Veterans are at higher risk for developing epilepsy than nonveterans because of an increased likelihood of traumatic brain injuries and post-traumatic stress disorder (4); these conditions are also associated with psychogenic nonepileptic seizures (events caused by psychological distress that resemble seizures, but are not associated with abnormal electrical activity in the brain). In a study published in this issue, veterans with epilepsy who were deployed in the Iraq and Afghanistan conflicts were found to have a higher prevalence of mental and physical comorbidity and substantially higher mortality than were veterans without epilepsy. The VHA Epilepsy Centers of Excellence (ECoE), a network of 16 sites that was created in 2008, provides comprehensive treatment and support to veterans with epilepsy (i.e., seizure disorders, including psychogenic nonepileptic seizures) (3).
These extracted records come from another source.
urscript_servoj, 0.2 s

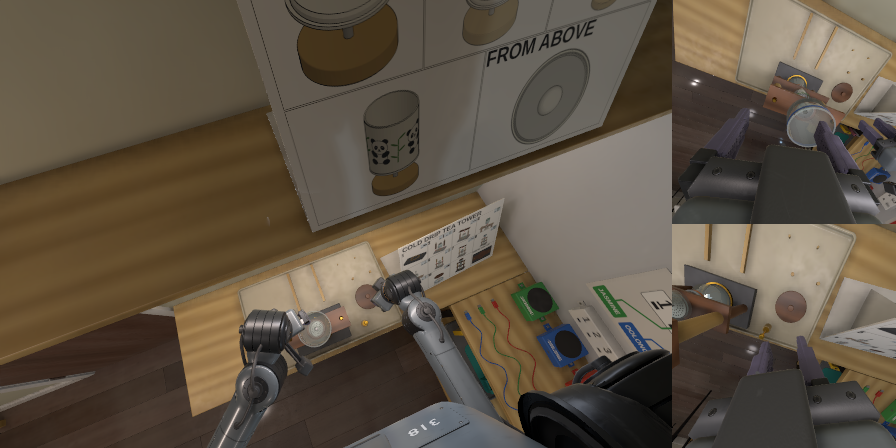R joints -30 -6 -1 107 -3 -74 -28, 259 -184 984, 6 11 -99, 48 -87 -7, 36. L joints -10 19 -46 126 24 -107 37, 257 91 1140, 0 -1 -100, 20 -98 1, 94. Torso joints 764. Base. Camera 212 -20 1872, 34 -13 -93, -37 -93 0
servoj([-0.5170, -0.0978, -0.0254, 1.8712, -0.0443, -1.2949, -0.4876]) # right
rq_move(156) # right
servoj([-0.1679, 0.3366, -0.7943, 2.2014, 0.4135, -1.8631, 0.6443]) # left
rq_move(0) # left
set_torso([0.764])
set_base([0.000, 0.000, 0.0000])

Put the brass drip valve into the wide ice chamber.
The ECoE’s video series, Veterans and Epilepsy: Basic Training, helps educate veterans, their caregivers, and the general public about living with epilepsy, and helps reduce epilepsy-associated stigma (5).
CDC supports community-based resources and services for all adults with epilepsy and evaluates epilepsy self-management programs for veterans with epilepsy. Information about these services and programs is available at http://www.cdc.gov/epilepsy.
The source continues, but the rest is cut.